Human activity recognition (HAR) technology that analyzes data acquired from various types of sensing devices, including wearable sensors and vision sensors, is getting considerable attention in the field of Artificial Intelligence (AI) driven healthcare systems. Human activities can be used to provide remote healthcare solutions by identifying particular movements such as falls, gait, and breathing disorders. HAR healthcare system can allow people to live more independent lifestyles and still have the safety of being monitored if more direct care is needed. Thanks to the development of machine learning technology, many machine learning methods have been employed in human activity recognition systems in healthcare. However, this field still faces many technical challenges. Some challenges are shared with other pattern recognition fields, such as a limited number of labeled data, while other challenges are unique to sensor-based activity recognition in healthcare and require dedicated methods for real-life healthcare applications, such as data noise of sensor factors in the data collection process.
In this dissertation, we start with the challenges of healthcare-oriented HAR systems and summarize the challenge-related machine learning approaches. To overview HAR healthcare applications with wearable sensors, we cover essential components of designing HAR healthcare systems, including sensor factors (e.g., type, number, and placement location), AI model selection (e.g., classical machine learning models versus deep learning models), and feature engineering.
Next, we present a new healthcare application of HAR, that is, Early Mobility Activity (EMA) recognition for Intensive Care Unit (ICU) patients, to illustrate the system design of HAR applications for healthcare. We identify insensitive wearable sensor orientation features and propose a segment voting process to improve the model accuracy and stability.

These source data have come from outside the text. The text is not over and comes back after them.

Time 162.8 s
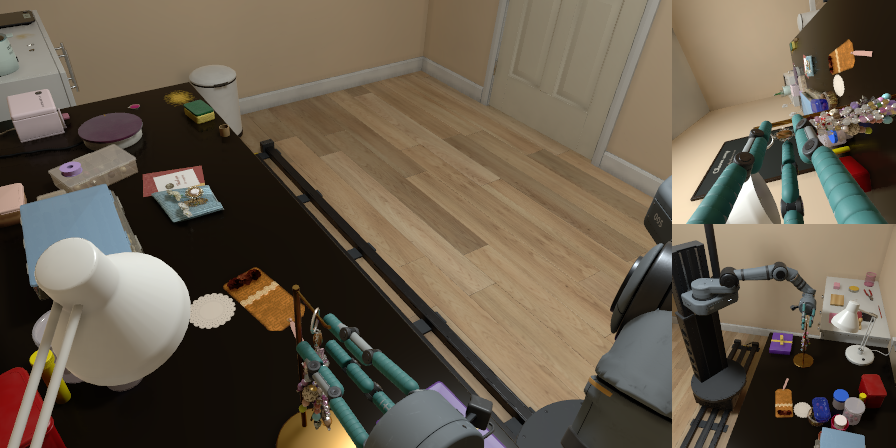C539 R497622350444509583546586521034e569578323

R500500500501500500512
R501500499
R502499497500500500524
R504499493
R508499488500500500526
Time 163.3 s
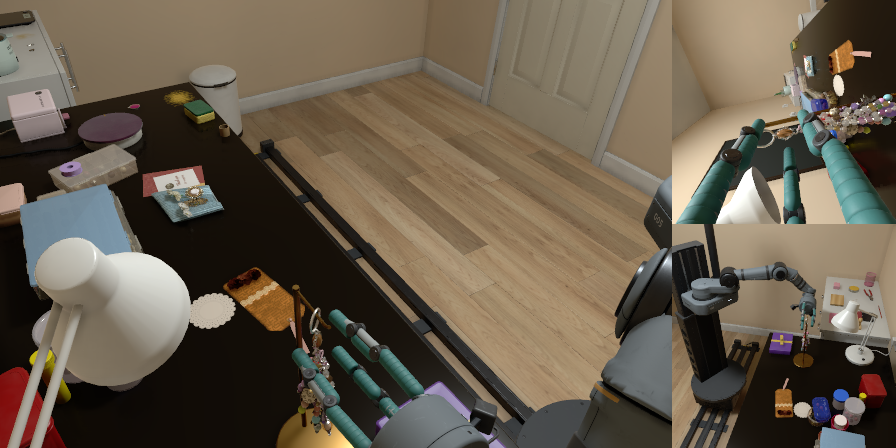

We further apply the state-of-the-art vision sensor-based HAR approaches in healthcare. We present a healthcare system (BWCNN) to use eye blinks to communicate with the outside world for Amyotrophic Lateral Sclerosis (ALS) patients. The system uses a Convolutional Neural Network (CNN) to predict the eyes' state, which is used to find the blinking pattern.
Then, we propose a MASTAF that can quickly learn from a few examples efficiently to solve the limited number of video samples in real-life HAR applications, a common challenge shared with computer vision. MASTAF takes input from a general video spatial and temporal representation,e.g., using 2D CNN, 3D CNN, and video Transformer. Then, to make the most of such representations, we use self- and cross-attention models to highlight the critical spatio-temporal region to increase the inter-class distance and decrease the intra-class distance. Last, MASTAF applies a lightweight fusion network and the nearest neighbor classifier to classify each query video. We demonstrate that MASTAF improves the state-of-the-art performance on three few-shot HAR video benchmarks.
Last, we present Multimodal Masked Autoencoders-Based One-Shot Learning (Mu-MAE), which represents a significant advancement in the field of HAR using multimodal sensors. Addressing the challenges posed by labor-intensive data collection and reliance on external pretrained models, MU-MAE introduces a synchronized masking strategy tailored for wearable sensors, coupled with a multimodal masked autoencoder architecture. This innovative approach compels the networks to capture more meaningful spatiotemporal features, facilitating effective self-supervised pretraining without the need for additional data. Furthermore, MU-MAE leverages the representations extracted from multimodal masked autoencoders to enhance cross-attention fusion, which highlights critical spatiotemporal features across different modalities while emphasizing differences between activity classes. Through comprehensive evaluations on MMAct one-shot classification datasets, MU-MAE demonstrates superior performance, achieving up to an 80.17% accuracy for five-way one-shot multimodal classification, thus establishing itself as a state-of-the-art solution in HAR for healthcare applications.